Другой шедевр этого периода назван режиссёром «М» (1930; Ф. Ланг). В названии скрыта некая загадка, и большую часть экранного времени зритель ощущает себя участником какой-то сложноорганизованной деятельности по поимке неизвестного преступника, убившего ребёнка. Финальная реплика фильма сообщает зрителю о том, что убийца всегда ходит среди людей, и что необходимо быть внимательным к собственным детям, чтобы у убийцы не осталось и шанса проявить себя в деле.
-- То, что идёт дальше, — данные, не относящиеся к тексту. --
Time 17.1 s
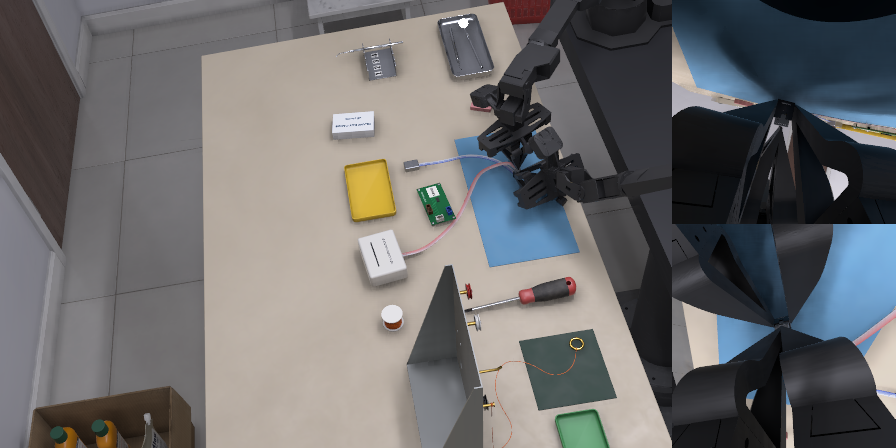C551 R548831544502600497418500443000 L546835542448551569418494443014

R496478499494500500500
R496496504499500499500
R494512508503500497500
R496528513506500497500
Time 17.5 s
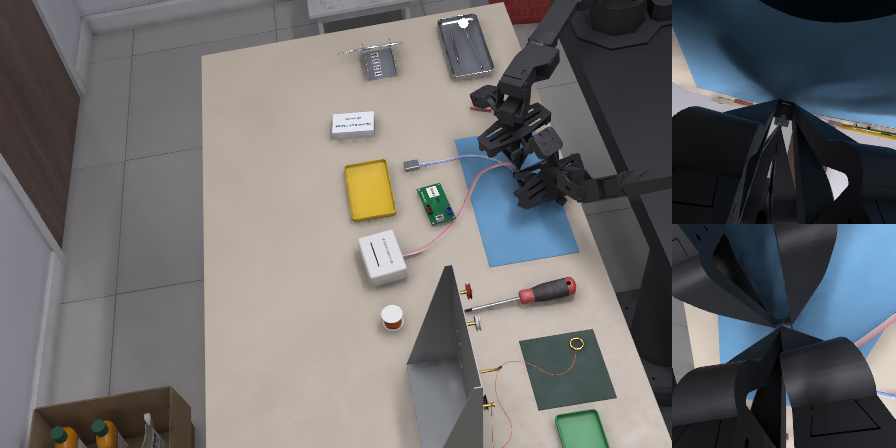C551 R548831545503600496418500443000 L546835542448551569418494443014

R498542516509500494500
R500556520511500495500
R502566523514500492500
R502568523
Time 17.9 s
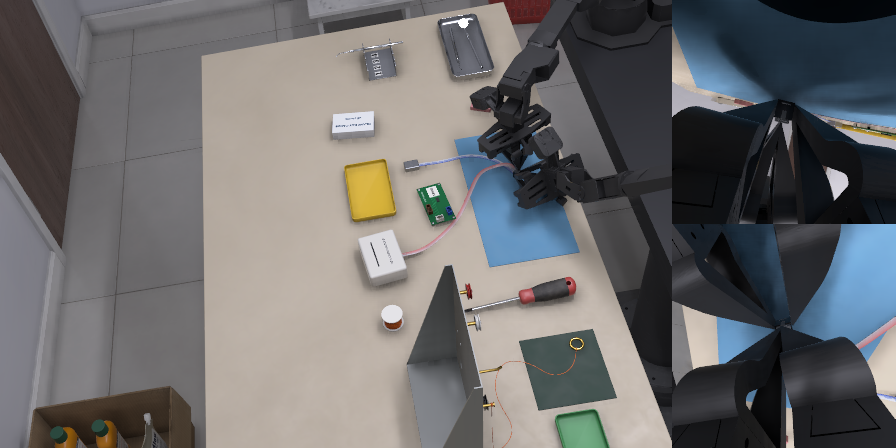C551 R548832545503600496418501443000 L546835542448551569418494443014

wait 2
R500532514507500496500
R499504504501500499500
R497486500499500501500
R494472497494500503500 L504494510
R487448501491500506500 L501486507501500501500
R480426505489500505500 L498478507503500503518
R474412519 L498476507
До сих пор фильм «М» воспринимается как завет Ланга потомкам и одновременно как предсказание о грядущем. Этим фильмом завершается основная тема, разрабатываемая Веймарским киноискусством на всех этапах своего существования, тема о природе и сущности власти, тема, впервые поднятая «Кабинетом доктора Калигари», где зло воплощено в лице одного человека, поработившего сознание главного героя и завершённая в пространном «М», где зло присутствует только в облике таинственного Другого, который в то же самое время часть внутреннего «Я» каждого из людей. Вот таким парадоксальным образом экспрессионистская проблематика перетекает в жанровое поле, ведь «М» это фильм-учебник по классическому нуарному триллеру на все времена.
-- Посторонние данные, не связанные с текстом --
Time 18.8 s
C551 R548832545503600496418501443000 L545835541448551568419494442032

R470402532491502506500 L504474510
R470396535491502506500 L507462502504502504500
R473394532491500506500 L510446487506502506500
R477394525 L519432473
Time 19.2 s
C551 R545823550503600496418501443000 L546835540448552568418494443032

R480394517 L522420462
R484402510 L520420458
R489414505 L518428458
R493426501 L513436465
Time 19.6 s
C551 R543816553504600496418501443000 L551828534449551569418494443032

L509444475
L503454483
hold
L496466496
В предгитлеровский период развивает бурную деятельность Г. Пабст. За 3 года он выпускает несколько очень разных кинолент, каждая из которых имеет успех у зрителя и отмечается кинокритиками, это «Западный фронт, 1918» (1930); «Трёхгрошовая опера» (1931); «Солидарность» (1931); «Властительница Атлантиды» (1932). По сути, в этих картинах ещё остаются черты новой вещности, но чем дальше, тем больше Пабст скатывается к лево-социальной проблематике.
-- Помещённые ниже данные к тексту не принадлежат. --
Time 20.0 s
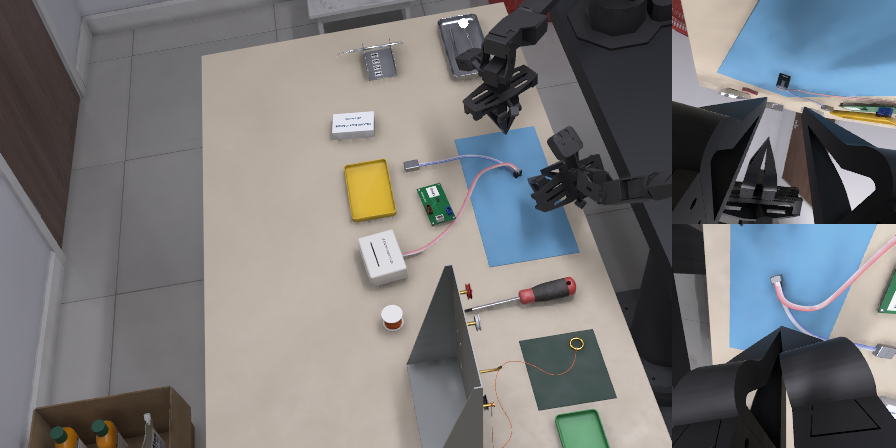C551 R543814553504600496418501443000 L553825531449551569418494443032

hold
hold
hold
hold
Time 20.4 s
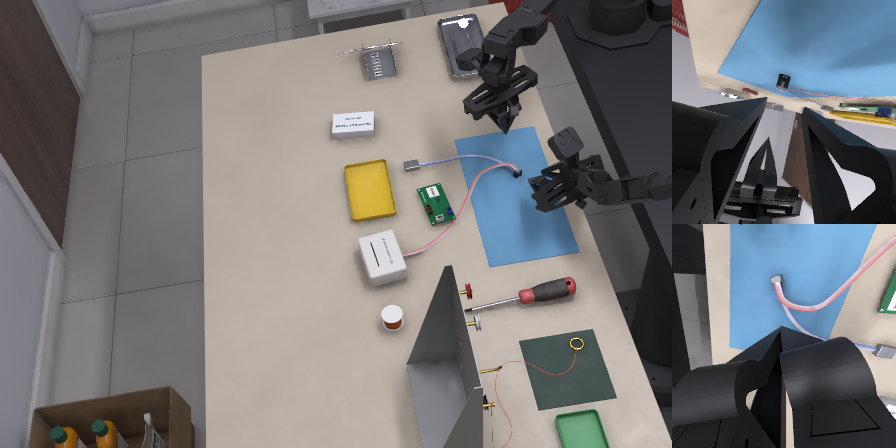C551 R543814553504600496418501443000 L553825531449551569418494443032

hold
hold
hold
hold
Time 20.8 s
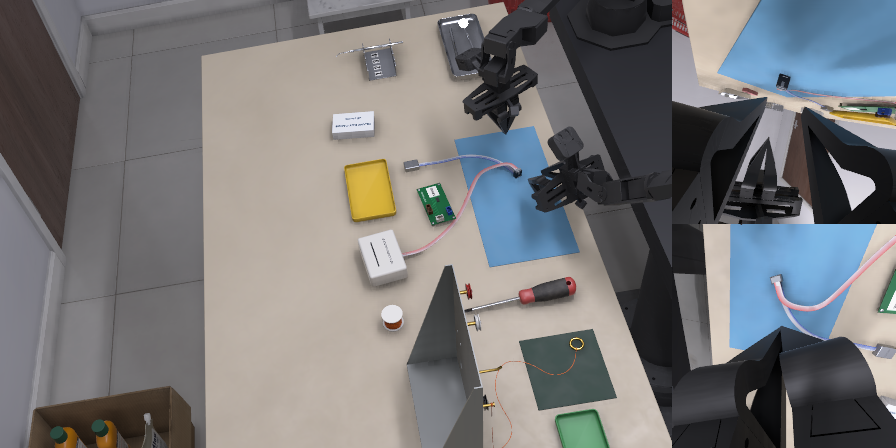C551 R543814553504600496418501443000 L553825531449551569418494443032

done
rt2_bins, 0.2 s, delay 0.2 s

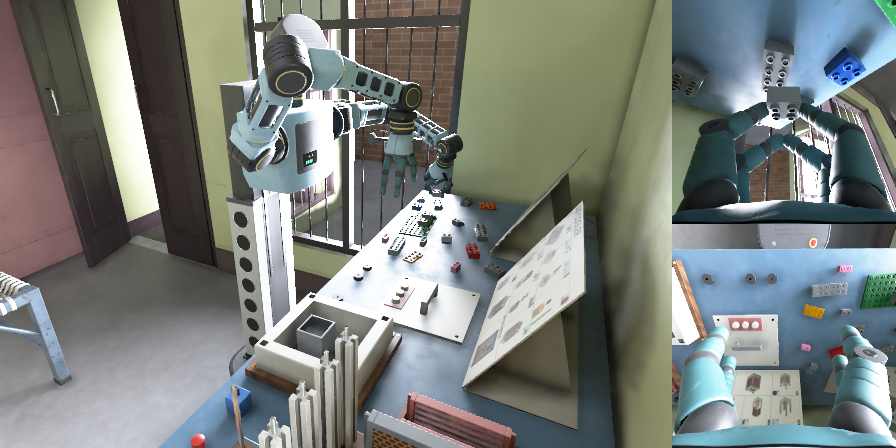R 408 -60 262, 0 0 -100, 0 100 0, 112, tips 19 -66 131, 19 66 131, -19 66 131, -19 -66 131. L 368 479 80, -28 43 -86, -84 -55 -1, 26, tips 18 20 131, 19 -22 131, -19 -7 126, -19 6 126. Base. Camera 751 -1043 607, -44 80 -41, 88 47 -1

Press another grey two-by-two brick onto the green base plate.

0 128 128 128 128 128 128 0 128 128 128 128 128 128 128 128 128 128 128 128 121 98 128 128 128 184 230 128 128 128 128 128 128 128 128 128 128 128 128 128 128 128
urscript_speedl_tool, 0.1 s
Примерно теми же вопросами задаются Л. Саган со своими «Девушками в униформе» (1931) и Г. Берендт, снявший «Дантона» (1931). Общественно-политическая жизнь с началом тяжёлых 30-х опять начинает занимать умы добропорядочных бюргеров. И, наверное, не нужно быть большим интеллектуалом, чтобы связать эти веяния с избранием Гитлера канцлером в 1933 году. Всё к тому и шло: десятками снимались фильмы о Фридрихе Великом, на ура шли в кинозалах показы лент Тренкера «Горы в огне» (1931) и «Мятежник» (1933), в которых с кажущейся отстранённостью воспевалось всё то, против чего ещё недавно выступали со своими проповедями Мурнау и Майер. Тренкер сумел превратить немецкую имперскую генетическую болезнь в драму личного характера, и по стечению обстоятельств в сюжете каждой из его лент выходило так, что эту внутреннюю боль, эту общенациональную травму почему-то можно и нужно было разрешить путём немедленного вступления в войну, то есть путём физического устранения некоего абстрактного врага.
Так, финальные аккорды в жизни веймарского киноискусства с их явным интересом к насилию, замкнули круг, став логическим завершением большого десятилетнего процесса, начатого в состоянии отчаяния и усталости от ужасов мировой бойни 1914 – 1918 г.г.